Kelas dibuka dengan nuansa hangat: ajakan untuk bersandar sejenak dari penat, menenun ilmu, menyulam silaturahmi, sambil menikmati manis-pahit kehidupan layaknya secangkir kopi. Menulis dipandang sebagai cara mencatat sejarah, sebuah jejak bahwa kita pernah hadir di dunia ini.
Diksi dianalogikan seperti jatuh cinta: mampu membuat hidup lebih berwarna. Narasumber malam ini, Maydearly, yang dijuluki Ratu Diksi dari Lebak, Sunda, menunjukkan bagaimana kata bisa menari-nari di benak pembaca. Beliau mengingatkan bahwa menulis dengan hati akan melahirkan karya yang hidup dan penuh jiwa.

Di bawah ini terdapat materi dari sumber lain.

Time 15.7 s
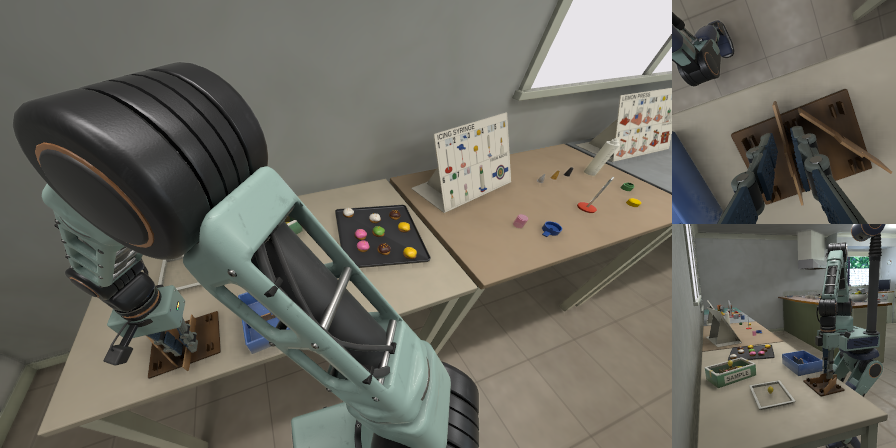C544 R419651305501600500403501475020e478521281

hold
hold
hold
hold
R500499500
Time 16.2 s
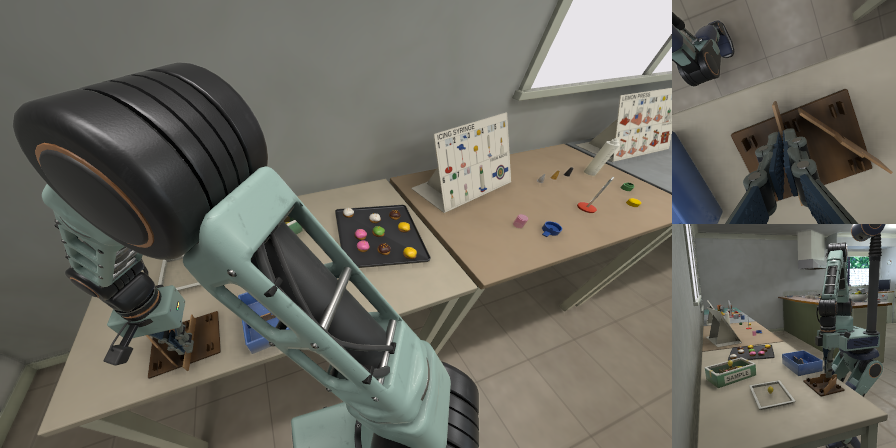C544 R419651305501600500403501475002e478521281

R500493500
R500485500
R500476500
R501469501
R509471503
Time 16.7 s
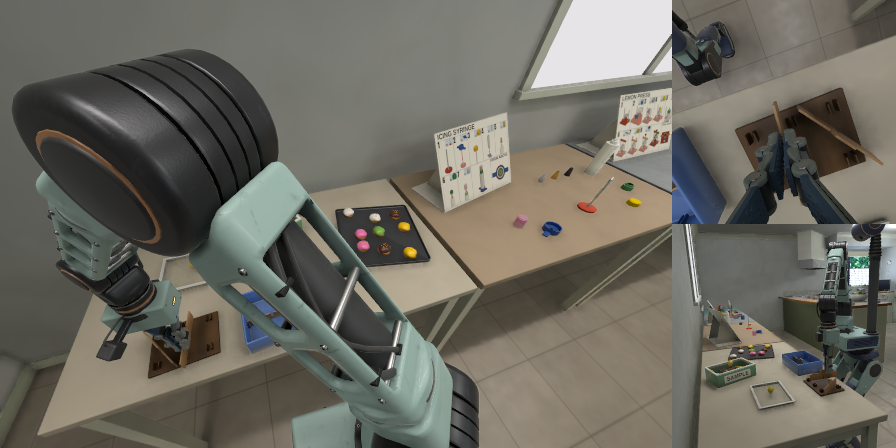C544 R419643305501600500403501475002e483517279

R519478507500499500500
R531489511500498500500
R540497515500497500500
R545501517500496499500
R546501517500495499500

Materi utama menekankan pentingnya pancaindra dalam memperkaya diksi:
-
Sentuhan menghadirkan deskripsi fisik dan emosi.
-
Penciuman memberi nuansa memori dan atmosfer.
-
Perasa (taste) memperkuat imaji rasa dan perasaan.
-
Pendengaran menghadirkan suasana dan simbolisme suara.

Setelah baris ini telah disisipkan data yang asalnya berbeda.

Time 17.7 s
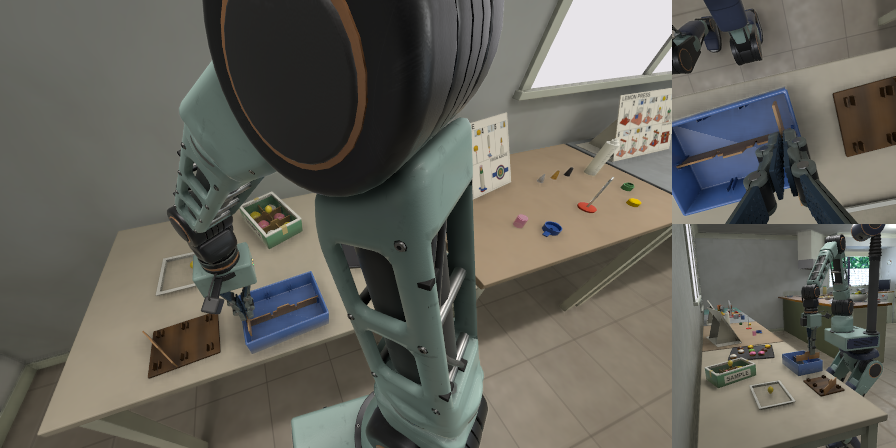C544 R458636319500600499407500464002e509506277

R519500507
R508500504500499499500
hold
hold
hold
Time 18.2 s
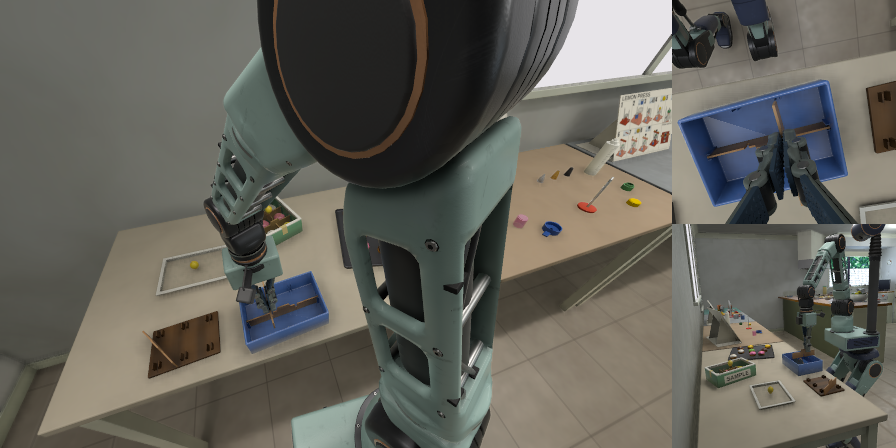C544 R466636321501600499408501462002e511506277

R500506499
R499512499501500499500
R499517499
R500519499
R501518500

Selain itu, dibahas pula perbedaan diksi dan majas. Diksi adalah pilihan kata, sementara majas adalah gaya bahasa. Keduanya saling melengkapi dalam puisi maupun tulisan lain.
Diskusi interaktif berlangsung dengan berbagai pertanyaan dari peserta. Di antaranya tentang kebebasan dalam bentuk puisi, penggunaan rima, struktur puisi (fisik dan batin), hingga tips bagi pemula agar lebih piawai memilih kata. Jawaban menegaskan bahwa puisi bersifat bebas, rima tidak wajib, dan kekuatan puisi terletak pada diksi serta ekspresi.

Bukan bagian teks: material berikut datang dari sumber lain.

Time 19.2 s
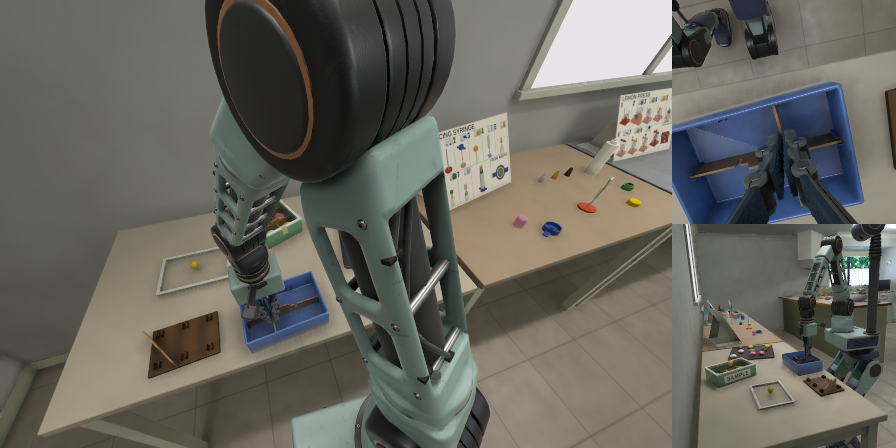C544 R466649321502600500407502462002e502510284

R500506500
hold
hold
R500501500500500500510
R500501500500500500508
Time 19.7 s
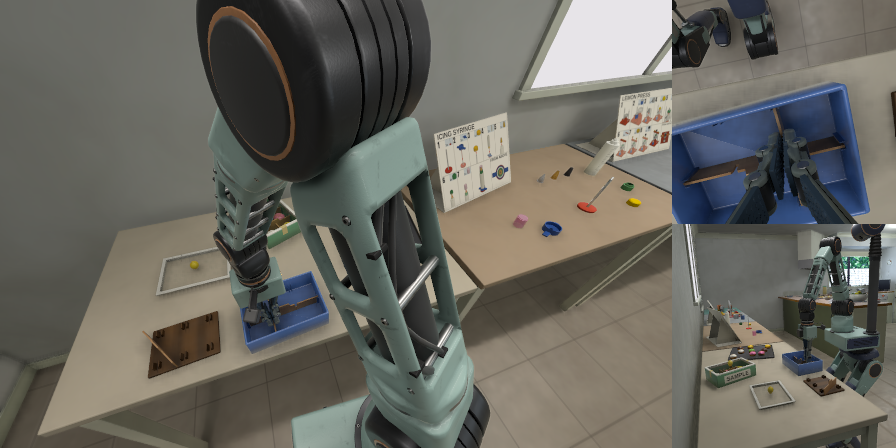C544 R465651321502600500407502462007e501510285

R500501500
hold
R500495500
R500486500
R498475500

Menjelang akhir sesi, Maydearly menekankan: “Diksi bukan sekadar kata, melainkan jendela rasa yang membuka jalan menuju keindahan makna.”
Kelas ditutup dengan ucapan syukur, doa, dan pesan bahwa diksi adalah nada dalam musik jiwa. Pertemuan malam ini bukan hanya belajar teori, melainkan juga merasakan bagaimana kata bisa hidup, memberi kesan, dan mengikat hati.